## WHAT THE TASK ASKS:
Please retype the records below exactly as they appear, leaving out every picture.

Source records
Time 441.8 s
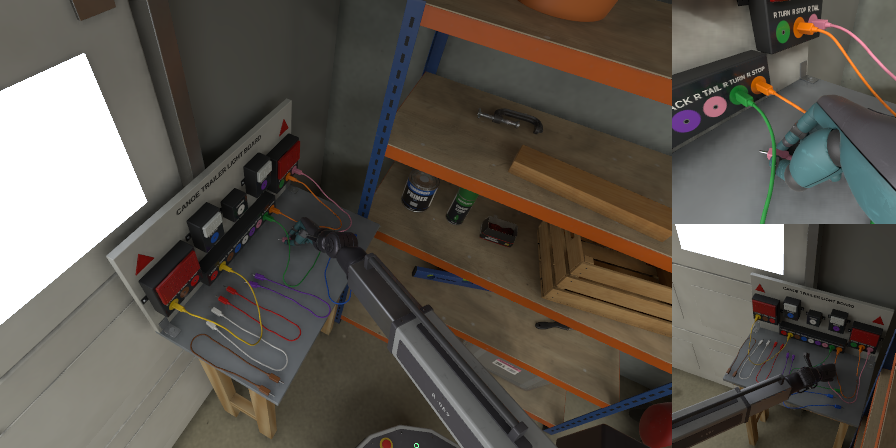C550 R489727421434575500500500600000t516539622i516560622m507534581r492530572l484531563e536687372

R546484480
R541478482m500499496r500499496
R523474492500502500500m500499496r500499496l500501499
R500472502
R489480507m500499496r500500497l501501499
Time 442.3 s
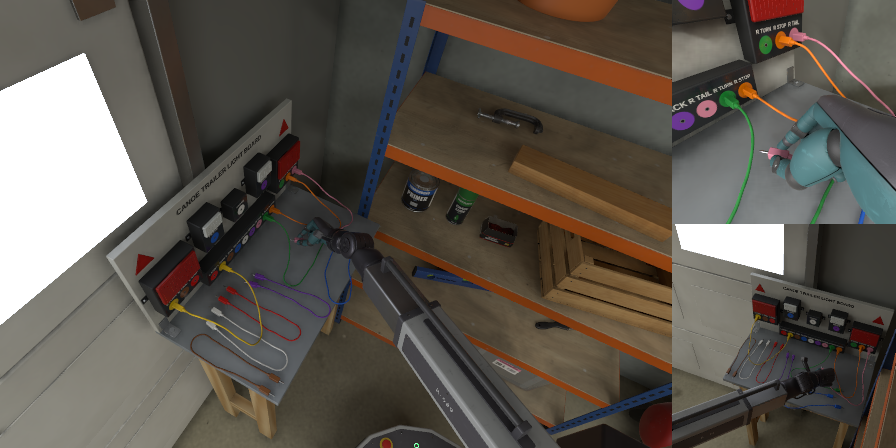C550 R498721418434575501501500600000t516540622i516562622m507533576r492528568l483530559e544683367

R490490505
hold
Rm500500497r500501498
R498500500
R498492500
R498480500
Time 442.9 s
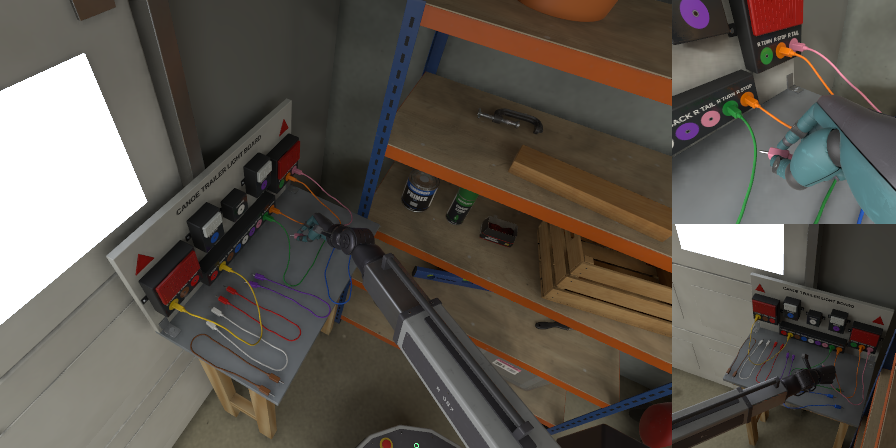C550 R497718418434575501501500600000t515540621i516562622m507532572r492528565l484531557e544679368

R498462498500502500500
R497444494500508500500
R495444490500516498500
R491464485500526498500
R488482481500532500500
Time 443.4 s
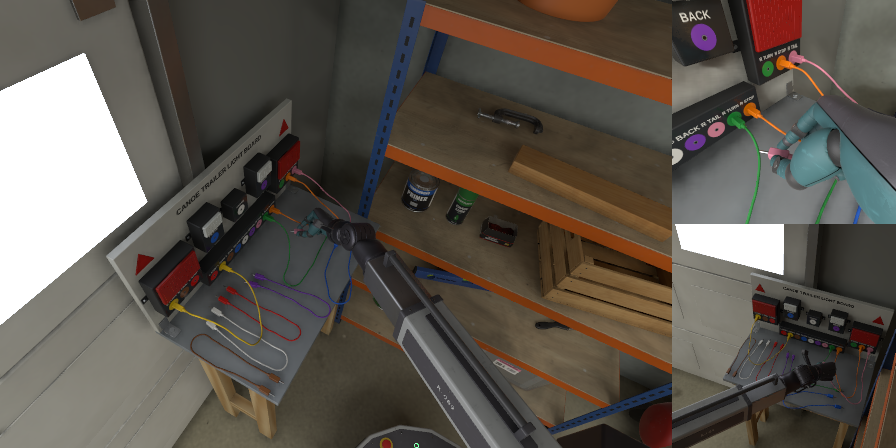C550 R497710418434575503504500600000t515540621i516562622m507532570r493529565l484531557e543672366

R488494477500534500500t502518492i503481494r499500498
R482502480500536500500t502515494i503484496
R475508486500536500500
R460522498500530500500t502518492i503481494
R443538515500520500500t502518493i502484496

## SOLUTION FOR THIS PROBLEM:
Time 441.8 s
C550 R489727421434575500500500600000t516539622i516560622m507534581r492530572l484531563e536687372

R546484480
R541478482m500499496r500499496
R523474492500502500500m500499496r500499496l500501499
R500472502
R489480507m500499496r500500497l501501499
Time 442.3 s
C550 R498721418434575501501500600000t516540622i516562622m507533576r492528568l483530559e544683367

R490490505
hold
Rm500500497r500501498
R498500500
R498492500
R498480500
Time 442.9 s
C550 R497718418434575501501500600000t515540621i516562622m507532572r492528565l484531557e544679368

R498462498500502500500
R497444494500508500500
R495444490500516498500
R491464485500526498500
R488482481500532500500
Time 443.4 s
C550 R497710418434575503504500600000t515540621i516562622m507532570r493529565l484531557e543672366

R488494477500534500500t502518492i503481494r499500498
R482502480500536500500t502515494i503484496
R475508486500536500500
R460522498500530500500t502518492i503481494
R443538515500520500500t502518493i502484496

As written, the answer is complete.